Researchers have no idea who the founder was, but they can deduce from historical evidence when he or she lived. When Jews were permitted to return to Jerusalem after their captivity in Babylon, not all the exiles went home. The ones who stayed behind are the ancestors of Iraqi Jews, whose numbers are today much reduced but who for centuries constituted a venerable center of the faith. In addition to the Jews living in Mesopotamia and Jerusalem, satellite immigrant communities sprang up elsewhere in the Middle East. A decentralization of the gene pool had begun, and the distances between groups acted as barriers to the exchange of DNA, barriers that have persisted into the modern day. When scientists in Israel tested BRCA1 carriers from the dispersed Jewish populations, they discovered that all shared the same basic spelling in the genetic region of 185delAG. But some of the matches between Jewish groups were off by a letter or two, which indicated minor changes since the groups had split. Rolling back the demographic clock, the scientists inferred that its founder must have lived before the groups divided—that is, prior to the Babylonian watershed.

Given that the 185delAG mutation originated among Jews, scientists think that when the mutation shows up in another ethnic or racial group—like Shonnie Medina’s Hispanos—it is because a Jew or a descendant of a Jew has married in. Beyond the bounds of Jewry, sightings of 185delAG are few. There are scattershot reports in the medical literature of gentile carriers in Spain, Chile, Slovakia, the Netherlands, Pakistan, India, even Africa, but most of these areas have or used to have Jewish enclaves. There are many American carriers who are not Jewish, but these people, like the Medinas, very likely have at least some Jewish ancestry.

So the gene that had followed Shonnie from Palestine to the Iberian Peninsula, and then to Mexico after Jews were expelled from Spain, and then from Mexico up the winding aisle of the Rio Grande, caught up with her at last in the remote, mountain-rimmed San Luis Valley. In 1998, hospitalized and close to the end of her life, Shonnie was advised to have a BRCA test. Her parents, Joseph and Marianne, went into their depleted savings and paid $2,800 for the analysis, which was not covered by her insurance. “Hmm,” said the genetic counselor, “your daughter is a carrier of 185delAG . . . but that’s the Ashkenazi mutation.” This was before the mutation’s link to Spanish or Sephardic Jews was known.

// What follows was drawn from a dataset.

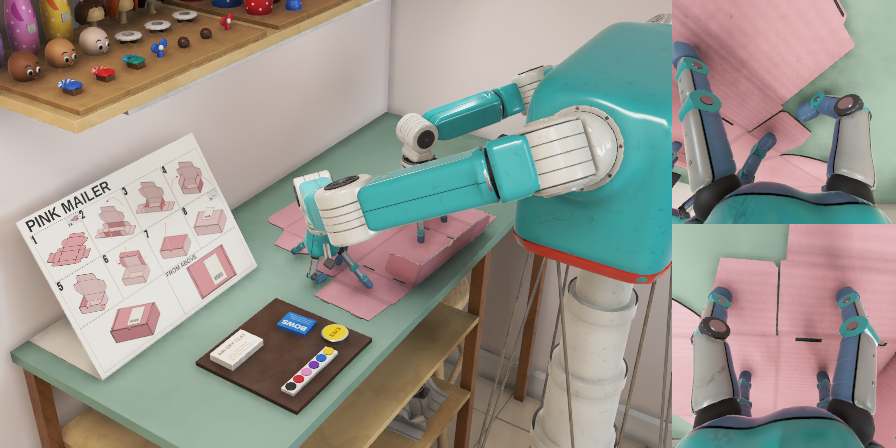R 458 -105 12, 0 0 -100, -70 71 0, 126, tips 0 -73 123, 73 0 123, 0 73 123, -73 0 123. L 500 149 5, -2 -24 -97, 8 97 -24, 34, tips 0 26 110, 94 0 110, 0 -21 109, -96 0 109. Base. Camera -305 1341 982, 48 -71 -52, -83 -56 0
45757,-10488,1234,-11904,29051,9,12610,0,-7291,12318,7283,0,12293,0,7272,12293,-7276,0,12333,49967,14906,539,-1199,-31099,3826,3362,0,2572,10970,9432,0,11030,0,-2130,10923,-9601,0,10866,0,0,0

Given all that was going on with Shonnie, the Medinas put it out of their minds. The test was of no use to the patient anyway—it was a cancer alert to female relatives, but either the information wasn’t delivered properly to the family or else it didn’t sink in.

The Ashkenazim, who are originally from central and Eastern Europe, are the world’s most numerous population of Jews. Five and a half to six million Americans have Ashkenazi ancestry. Before they had to deal with heritable breast cancer and its lead agent, the BRCA1.185delAG mutation, a previous generation of Ashkenazim had confronted Tay-Sachs, another genetic disease. Tay-Sachs was (and is) a very grim neurological condition. Affected infants start life healthy but begin to lose muscular control at six months. Their heads loll helplessly and their vision dims; after a period of convulsions, they slide into coma and death.